As palavras preguiçosas e as infantilizações contínuas

 A força das palavras não morreu, mas sofre abalos. As letras das músicas nos trazem exemplos indiscutíveis. Há versos feitos, com poucas palavras, e repetições exaustivas. Nem vou falar dos ritmos, nem ressaltar os poetas maiores como Chico Buarque, Drummond, Neruda, Pessoa, Vinícius… Não se descuidem do nome de Chico e procurem escutar Beatriz ou Carolina. É, apenas, uma sugestão. Nunca me esqueço que para sempre é sempre por um triz. A roda do sucesso privilegia o que é fácil de memorizar e ajuda a balançar o corpo. Meditar fica para os quietos e tristonhos. O efêmero mantém o seu lugar, porque é preciso sorrir, exibir alegria.

A necessidade do mundo do sucesso investe na superfície. Como tudo é uma mercadoria, não há razão para filosofias. O negócio é fazer a cabeça desmanchar as agonias e celebrar a elegância de uma boa imagem. Portanto, textos longos causam, para muitos, dispersão. Querem delírios, gritos, sons ruidosos. Ler, com vagar, parece uma visão medieval.Tudo se contamina. A alimentação, o afeto, a sexualidade ganham, também, os lugares da pressa. A cultura busca renovar seus significados, porém a palavra produzir é demolidora e soberana. O tempo se resume a um instante que passa anônimo.

A capacidade de inventar palavras, de esticar as argumentações, de pensar em transgredir está em crise. Poucos percebem o quanto as imagens se multiplicam e, praticamente, tomam conta do cotidiano. Alguns dizem que o gesto simboliza, com eficiência, qualquer desejo de comunicação.

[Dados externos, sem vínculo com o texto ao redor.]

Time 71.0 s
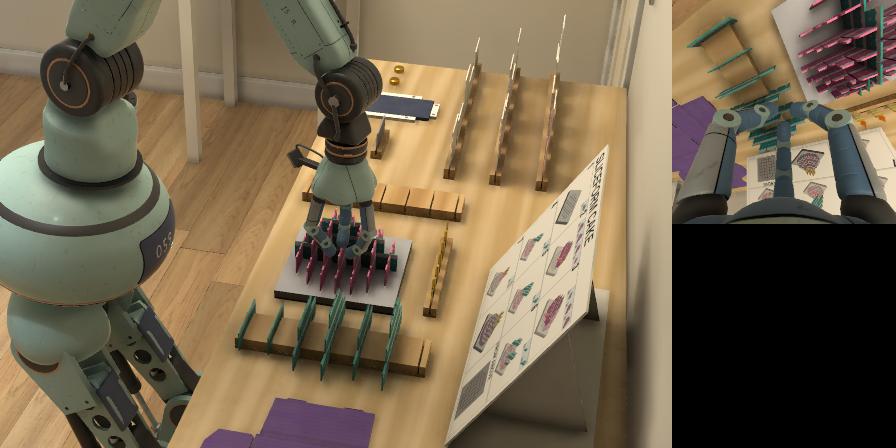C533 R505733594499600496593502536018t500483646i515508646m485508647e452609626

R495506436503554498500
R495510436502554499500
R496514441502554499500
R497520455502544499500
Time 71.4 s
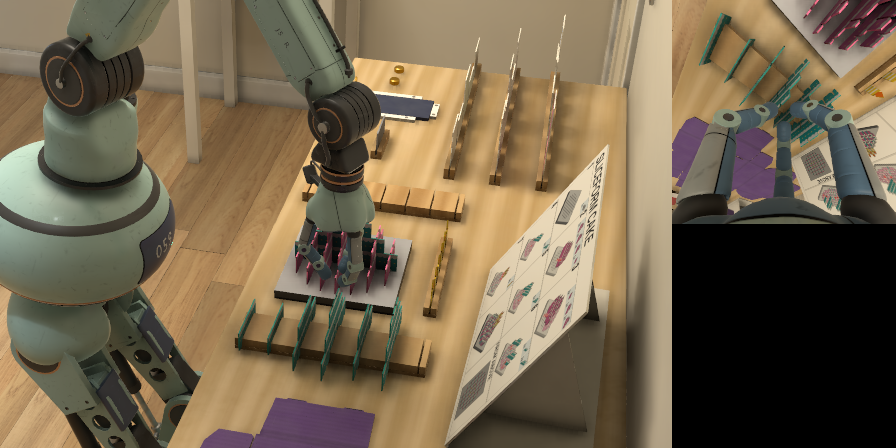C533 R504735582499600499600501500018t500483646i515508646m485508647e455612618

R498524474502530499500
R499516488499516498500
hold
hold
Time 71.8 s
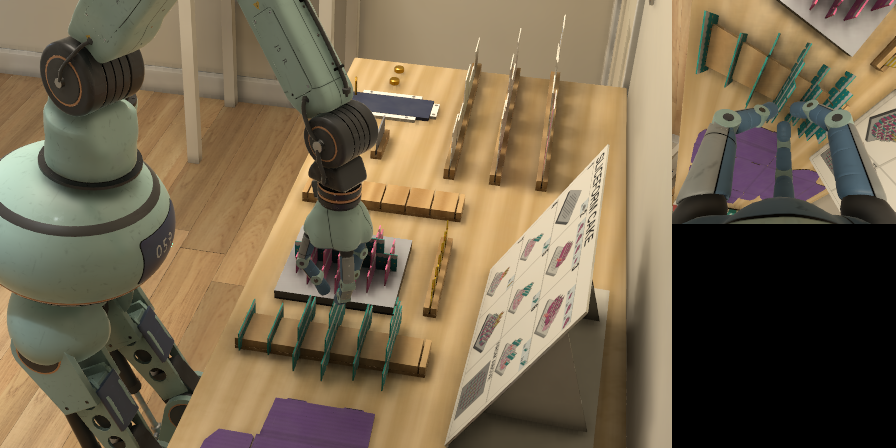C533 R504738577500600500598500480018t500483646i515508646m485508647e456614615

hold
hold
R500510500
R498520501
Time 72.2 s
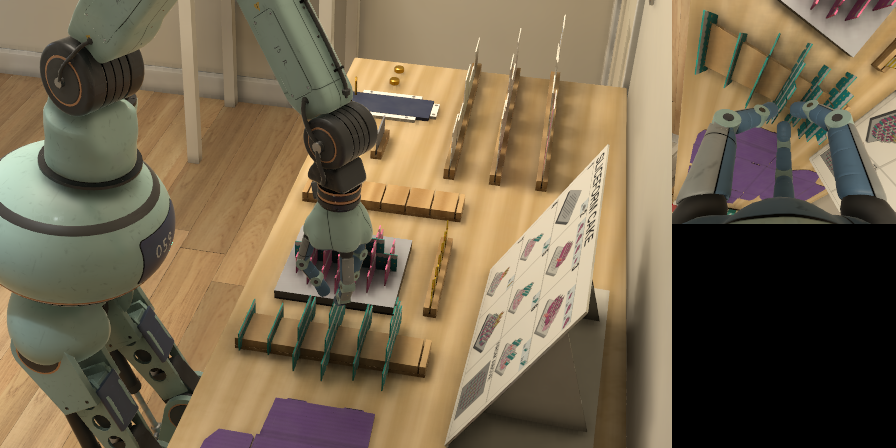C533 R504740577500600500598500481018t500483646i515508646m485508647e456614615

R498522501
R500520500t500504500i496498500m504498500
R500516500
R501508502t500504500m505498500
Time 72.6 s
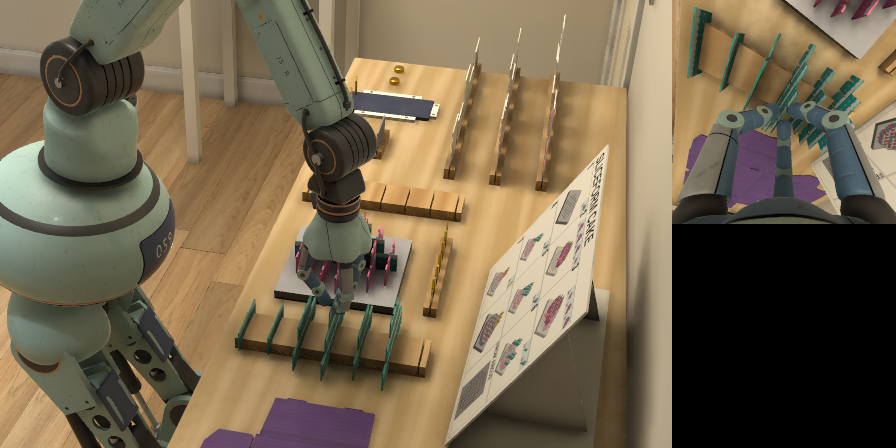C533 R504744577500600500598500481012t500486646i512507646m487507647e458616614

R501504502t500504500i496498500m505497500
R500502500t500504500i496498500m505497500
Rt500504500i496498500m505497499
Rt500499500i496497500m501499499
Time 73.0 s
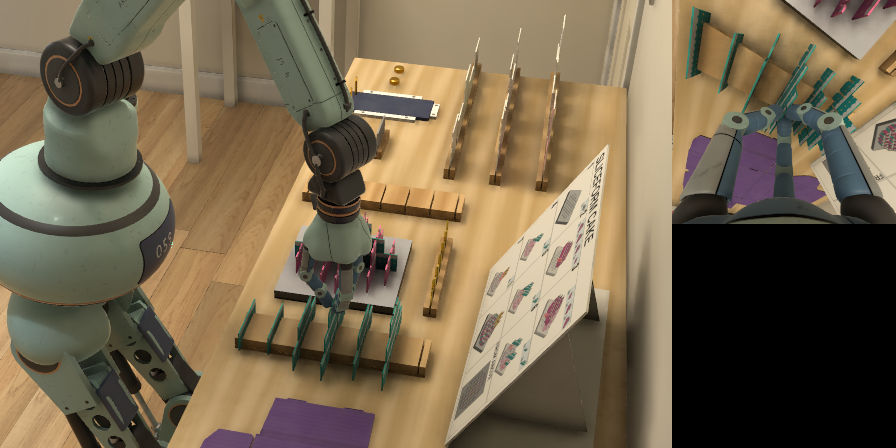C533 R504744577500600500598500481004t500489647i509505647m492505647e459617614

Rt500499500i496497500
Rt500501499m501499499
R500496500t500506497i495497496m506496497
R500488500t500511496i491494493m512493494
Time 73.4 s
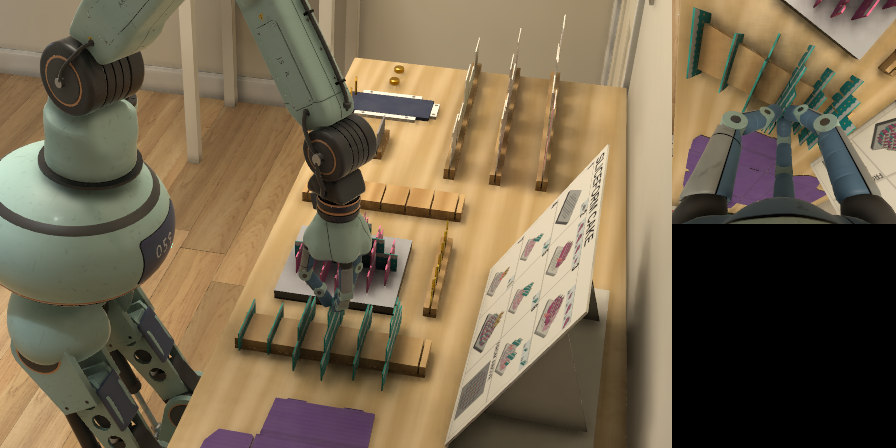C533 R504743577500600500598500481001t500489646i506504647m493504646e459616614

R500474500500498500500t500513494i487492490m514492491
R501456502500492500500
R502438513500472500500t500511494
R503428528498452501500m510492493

Melhor do que narrar é navegar, consideram outros, pela sequência de fotografias. Elas são registros fabulosos que perdem espaços para os vídeos. Portanto, a mudança é acelerada. O perigo é negar a memória, jogar-se num futuro, ser envolvido pela cibernética e não imaginar alternativas. Prevalece a imitação, o desenho se reproduz, a pedagogia do mesmo se assanha como estratégia  para acumular conhecimento, sem suor e sangue.

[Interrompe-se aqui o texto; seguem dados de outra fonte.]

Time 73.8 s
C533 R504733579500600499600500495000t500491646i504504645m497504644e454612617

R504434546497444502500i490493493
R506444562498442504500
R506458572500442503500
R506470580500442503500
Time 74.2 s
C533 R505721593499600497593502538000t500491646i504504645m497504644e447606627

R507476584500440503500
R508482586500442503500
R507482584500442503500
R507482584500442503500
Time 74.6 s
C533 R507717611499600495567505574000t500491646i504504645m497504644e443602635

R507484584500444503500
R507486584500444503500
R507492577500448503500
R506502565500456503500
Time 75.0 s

Quantas palavras já foram usadas no texto, quantos significados você traduziu. Nietzsche afirmou que viver é interpretar. Na medida em que se tornam escassos os caminhos da invenção, a vida se encolhe, termina achando a casa do BBB um sonho inalcançável. Por isso, o cuidado não deve ser evitado. A diversão vale, suaviza os embates. O certo é manter-se como espectador, paciente, comendo batatas fritas e bebendo coca-cola, sem se ligar no que surge na tela? Há pessoas que nem se recordam do que viram no cinema, mas não perdem o gosto do que se agarrou na boca. Viva a pipoca!

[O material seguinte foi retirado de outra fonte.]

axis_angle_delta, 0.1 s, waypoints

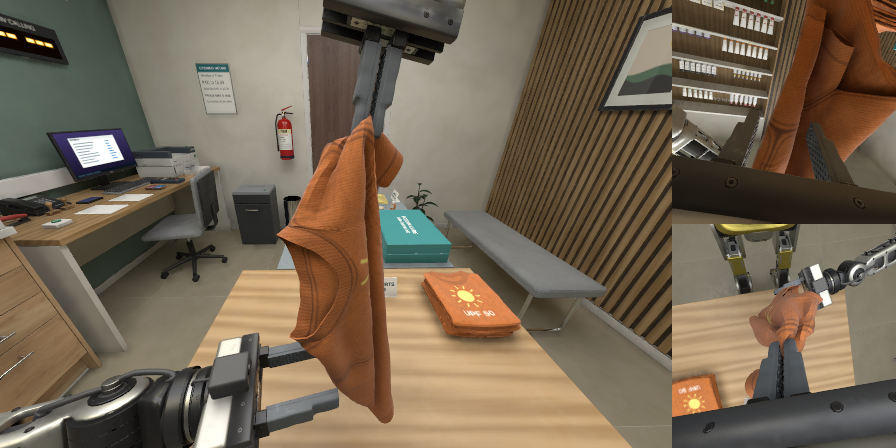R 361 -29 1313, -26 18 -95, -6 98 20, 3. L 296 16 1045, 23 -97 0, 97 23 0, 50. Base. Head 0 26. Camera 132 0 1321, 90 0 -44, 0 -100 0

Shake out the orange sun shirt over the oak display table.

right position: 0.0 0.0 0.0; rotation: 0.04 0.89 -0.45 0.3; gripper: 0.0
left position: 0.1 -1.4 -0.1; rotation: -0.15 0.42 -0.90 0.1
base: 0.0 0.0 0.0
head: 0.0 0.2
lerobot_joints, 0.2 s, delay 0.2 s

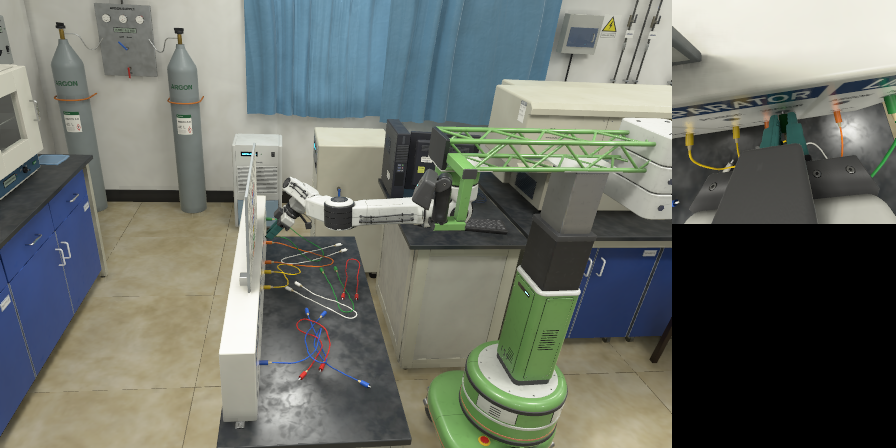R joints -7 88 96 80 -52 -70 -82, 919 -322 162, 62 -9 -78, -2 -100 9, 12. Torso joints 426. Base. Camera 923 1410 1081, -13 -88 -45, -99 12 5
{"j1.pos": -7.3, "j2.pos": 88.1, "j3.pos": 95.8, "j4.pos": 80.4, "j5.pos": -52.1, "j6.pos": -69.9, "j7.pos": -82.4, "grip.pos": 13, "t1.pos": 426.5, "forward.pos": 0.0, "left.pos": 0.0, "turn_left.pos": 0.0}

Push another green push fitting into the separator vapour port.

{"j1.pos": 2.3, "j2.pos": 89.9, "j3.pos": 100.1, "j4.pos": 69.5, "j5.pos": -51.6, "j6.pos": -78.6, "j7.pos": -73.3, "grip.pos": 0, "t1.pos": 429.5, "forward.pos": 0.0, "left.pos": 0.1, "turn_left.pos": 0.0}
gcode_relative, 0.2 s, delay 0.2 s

Tudo toca no lúdico sagaz. Ele demanda inteligência, poder de leitura para as relações sociais. Viver no mundo como uma janela aberta sem olhos é enfiar a cabeça embaixo do travesseiro, embalado por uma boa dose de ansiolítico. Observar que os minutos possuem conteúdos, que o abraço devolve a coragem, que a criança curte a ingenuidade sem culpa, auxilia a cultura a criar suas travessias. Frases curtas, sinais obscuros, preguiças de e-mail podem ser fatais. A infatilização não é exagero. Ela explica muitos desacertos e contrapontos. O excesso de ornamentações anuncia ilusões vadias e desgovernadas.